Companies had trouble keeping me for a long time.
It was neither their fault nor mine. Fault can only be laid if long tenure was the goal. It may have been on their part, but it never was on mine. I didn’t expect it and I didn’t promise it.
Mainly because I wasn’t looking for the stability or security other employees might seek to be with a company for a long time. Nor was I looking for internal promotion that often comes with time invested.
But. And it’s an important but.
When I did leave, I either had already recruited friends to come and work there, or I left with referrals for the company to pursue.
I develop leaders. I network. I take on challenges and then I seek new challenges in different environments. I am not alone. I am far from alone. I’m also different from many in my generation, but I happen to share the short-tenure trait with the current generation (and I suspect, the coming generations).
Changing How We Measure Value In Employees
Will they leave the team better than when they found it?
That’s the measure now.
I’m happier with a short-term employee who elevates my current staff and adds to my staff, or gives me leads for my future staff than I am with long-term employees who do their job well but don't expand my people-capacity.
On the heels of writing about it makes sense that if the sources of your teams will be changing, so will what you value about the resources of the team. Talent sourcing outweighs longevity.
This changes the questions we ask in our interviewing and the experiences we provide during a person’s time with us.
Traditionally, we have looked at ways to ask candidates about their intent to be a long-term employee.

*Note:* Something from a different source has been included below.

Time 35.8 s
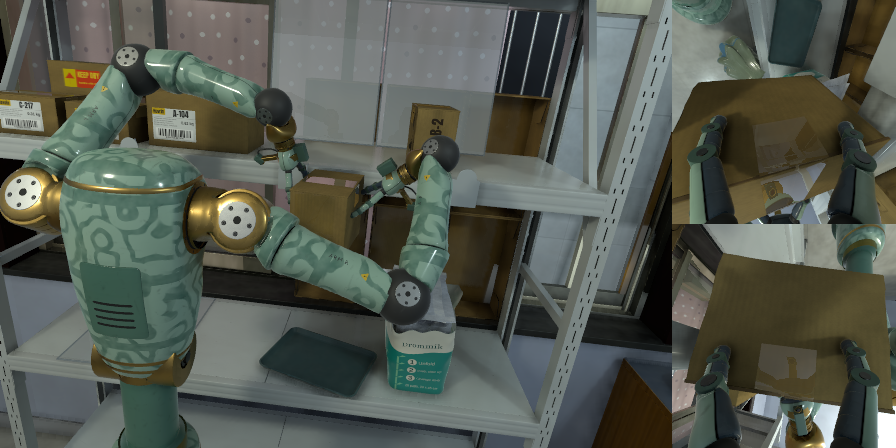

We could be confident in their answers, because in those days, employees settled into the community - house purchase, kids in same school, social involvement.
Remote work and a hard economy has leveled our confidence.
When interviewing, we want to probe their network. If they found work with you to be positive, who could they recruit or refer? What online presence do they enjoy to promote working with you? Who in the past have they brought into an organization, and that person continued on after they left?
As far as experiences go, we again tend to engage and develop with a long-term view in mind. What if we asked ourselves how what we do now would be changed if we were trying to foster immediate traction and enthusiasm?
Instead of focusing values training on just the employee, what if we were to ask who they knew that was a match to our values set?
Instead of development and training that is planned out on a multi-year track, what if we offered a customized plan that proved to have short-term relevance for the employee?
Instead of honoring employees who have been with the company a long-time, what if we also honored/ rewarded employees who brought others into the company?
I’m talking more than referral-reward programs. You get what you celebrate, and you get what you train for and not just try for.
So - How can you intentionally integrate a recruiting/referral mindset into your team?
I gained a reputation in my work, whether it was with profit or non-profit organizations, of leading them into numeric growth of people involved. One person asked me my secret. I said, “Most leaders, when they see a person walk in the door, see a person. I see their network.”
Everyone has a network. The CIOs who succeed in future team building won’t be as concerned with the longevity an employee stays as much as with the people he brought and leaves behind.